As Ethereum 2.0 begins to materialise following the EIP-1559 upgrade, a jaw-dropping $315 million of ETH has been burned by the new mechanism, it has been revealed.
In just the past week, the deposit contract addresses received a monumental 50,000 Ethereum (ETH) – valued at $155M – representing a significant rise in the number of interested investors.
This could, in part, be attributed to the extension of Ethereum 2.0 staking on popular Ledger devices.
The Ethereum 2.0 staking contract recently became the single largest Ethereum wallet, overtaking Wrapped Ether (WETH).
The total ETH staked with Ethereum 2.0 now stands at 7,150,594 ETH, which is worth a staggering $23bn.
Since the implementation of the London Hard Fork’s EIP-1559, the network has burned in excess of 100,000 ETH worth more than $315m.
The London Hard Fork event, alongside the highly-anticipated introduction of EIP-3554 at the start of August, drove a surge in network usage and marked the first noteworthy rise in Ethereum chain activity in more than four months.
Many attribute the 9% rise to EIP-1559, which has simplified and eased the transactional costs (gas fees) charged by the network – alongside introducing a burning mechanism to deflate the price.

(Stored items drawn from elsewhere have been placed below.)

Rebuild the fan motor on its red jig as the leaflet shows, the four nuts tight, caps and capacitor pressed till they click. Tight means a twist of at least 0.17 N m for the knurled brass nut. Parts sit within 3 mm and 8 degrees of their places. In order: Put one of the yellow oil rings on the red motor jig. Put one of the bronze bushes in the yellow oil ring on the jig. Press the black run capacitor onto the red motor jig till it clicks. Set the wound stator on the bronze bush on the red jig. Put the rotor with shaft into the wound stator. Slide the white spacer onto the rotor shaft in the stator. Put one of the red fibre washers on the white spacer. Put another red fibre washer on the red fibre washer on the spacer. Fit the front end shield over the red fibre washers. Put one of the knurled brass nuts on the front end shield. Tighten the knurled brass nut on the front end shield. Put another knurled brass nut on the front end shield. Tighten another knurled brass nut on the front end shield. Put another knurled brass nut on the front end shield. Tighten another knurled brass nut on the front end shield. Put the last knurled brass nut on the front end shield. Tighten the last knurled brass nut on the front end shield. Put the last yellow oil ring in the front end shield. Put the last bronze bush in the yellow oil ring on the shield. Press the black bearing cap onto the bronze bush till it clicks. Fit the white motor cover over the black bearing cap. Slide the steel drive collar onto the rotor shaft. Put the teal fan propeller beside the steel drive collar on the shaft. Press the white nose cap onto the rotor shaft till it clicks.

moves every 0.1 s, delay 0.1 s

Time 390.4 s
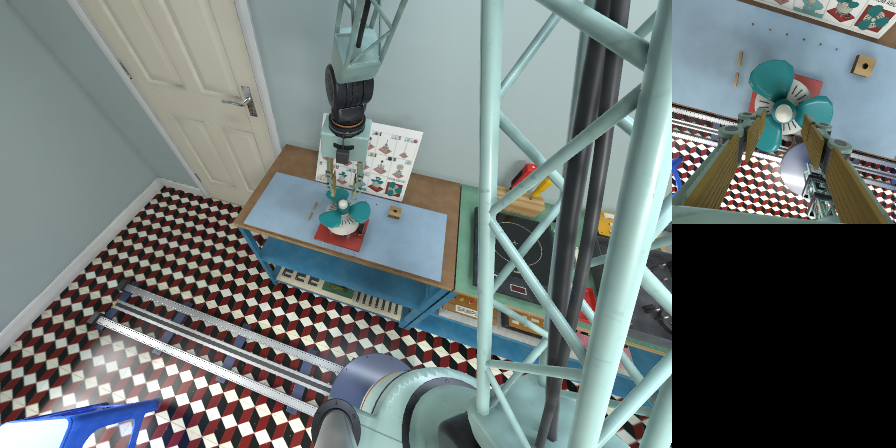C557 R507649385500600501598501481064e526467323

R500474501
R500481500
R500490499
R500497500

London hard fork is a vital stepping stone for the network, ahead of the massive shift from proof-of-work (PoW) to Ethereum 2.0’s proof-of-stake (PoS) technology aimed at saving the network from near paralysis.

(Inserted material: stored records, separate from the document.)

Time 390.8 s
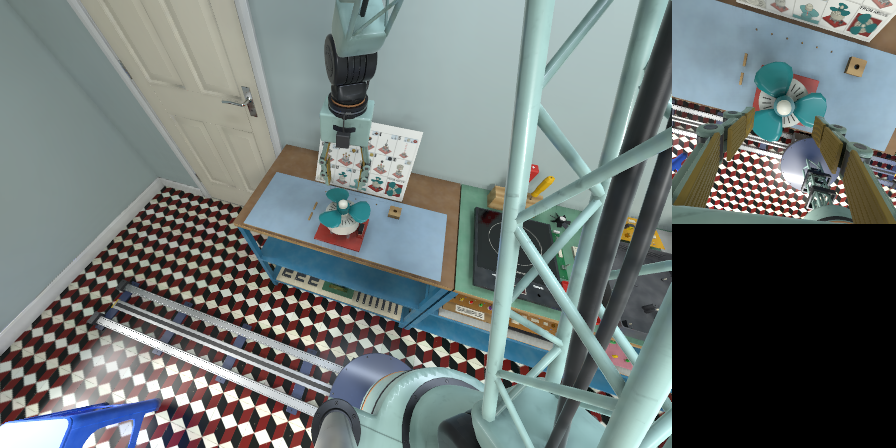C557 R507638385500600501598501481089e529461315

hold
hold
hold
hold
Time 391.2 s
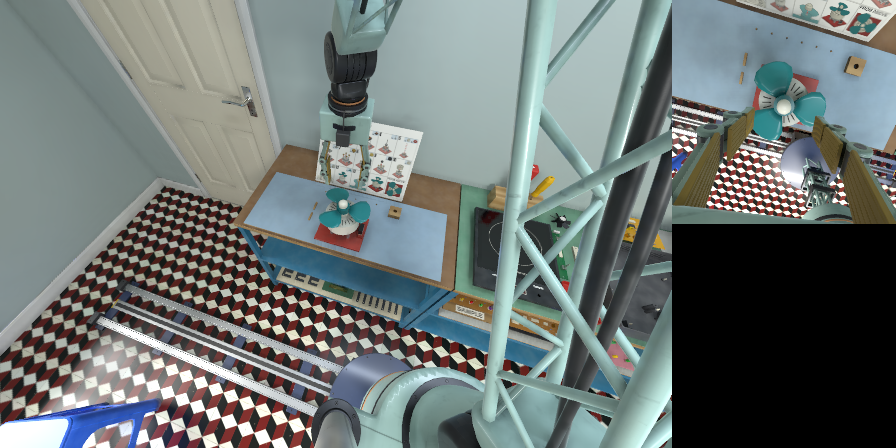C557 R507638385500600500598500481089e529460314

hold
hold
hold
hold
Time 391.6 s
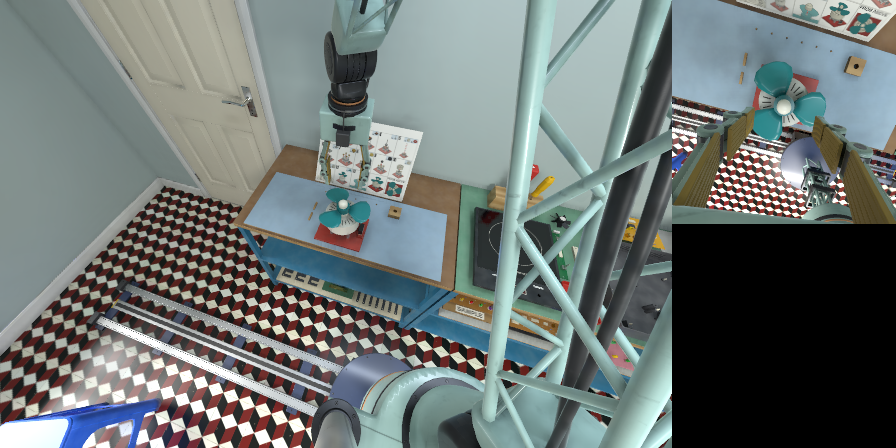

A hard fork occurs when there is a major alteration to the protocol of a blockchain network that results in a divergent split between the old protocol and the newer version. In a hard fork, miners must choose whether to continue validating the old blockchain or the new one.

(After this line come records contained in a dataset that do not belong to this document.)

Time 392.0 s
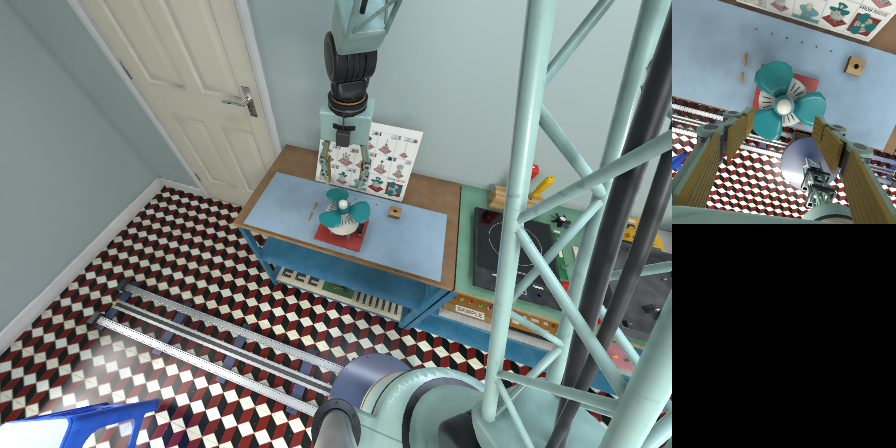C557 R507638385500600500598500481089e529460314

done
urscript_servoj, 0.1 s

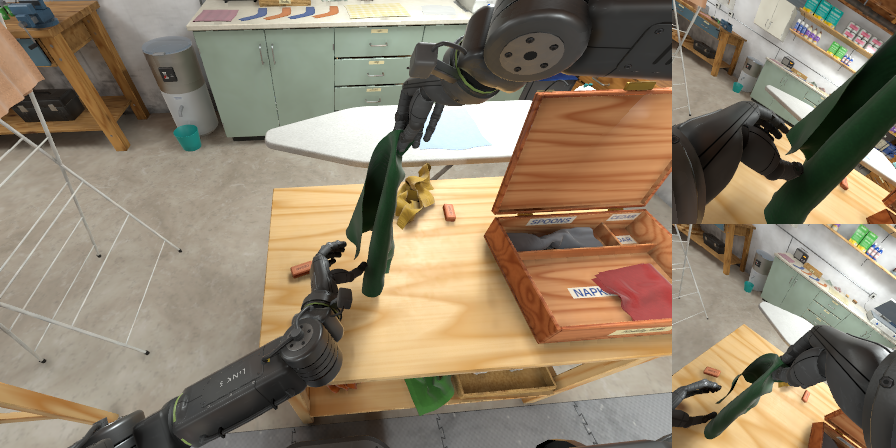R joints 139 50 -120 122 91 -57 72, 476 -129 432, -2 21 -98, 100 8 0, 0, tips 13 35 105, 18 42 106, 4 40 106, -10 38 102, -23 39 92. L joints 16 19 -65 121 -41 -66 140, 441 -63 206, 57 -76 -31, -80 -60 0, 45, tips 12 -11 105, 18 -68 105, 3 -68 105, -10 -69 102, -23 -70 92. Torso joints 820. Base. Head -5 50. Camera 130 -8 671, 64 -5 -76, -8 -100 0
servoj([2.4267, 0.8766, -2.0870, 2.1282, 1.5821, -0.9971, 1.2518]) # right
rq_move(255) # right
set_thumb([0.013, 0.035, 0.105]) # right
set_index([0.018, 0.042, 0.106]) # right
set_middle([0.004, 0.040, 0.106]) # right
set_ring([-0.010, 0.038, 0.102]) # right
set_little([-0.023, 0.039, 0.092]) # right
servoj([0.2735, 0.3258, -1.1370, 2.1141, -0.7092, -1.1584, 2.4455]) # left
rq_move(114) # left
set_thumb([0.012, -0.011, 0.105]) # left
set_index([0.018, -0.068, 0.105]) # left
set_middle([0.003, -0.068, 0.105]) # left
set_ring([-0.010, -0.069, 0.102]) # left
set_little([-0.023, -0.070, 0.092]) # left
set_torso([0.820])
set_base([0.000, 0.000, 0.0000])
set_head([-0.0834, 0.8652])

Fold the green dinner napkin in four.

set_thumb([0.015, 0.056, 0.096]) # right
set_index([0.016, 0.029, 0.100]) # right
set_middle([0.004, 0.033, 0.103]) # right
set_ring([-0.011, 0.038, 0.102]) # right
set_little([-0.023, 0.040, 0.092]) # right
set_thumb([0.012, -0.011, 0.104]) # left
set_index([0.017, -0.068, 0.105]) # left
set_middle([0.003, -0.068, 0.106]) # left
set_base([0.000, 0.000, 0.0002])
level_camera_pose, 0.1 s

The London hard fork was the latest update, and incorporates five new Ethereum Improvement Proposals – (known as EIPs) – which are all temporary until the permanent Ethereum 2.0 update.
EIP-1559 was an exciting proposal for the introduction of a ‘base fee’ that tracks gas fee prices across the entire Ethereum network in order to ensure accurate gas fee predictions for network users, while also introducing a deflationary measure that burns transaction fees.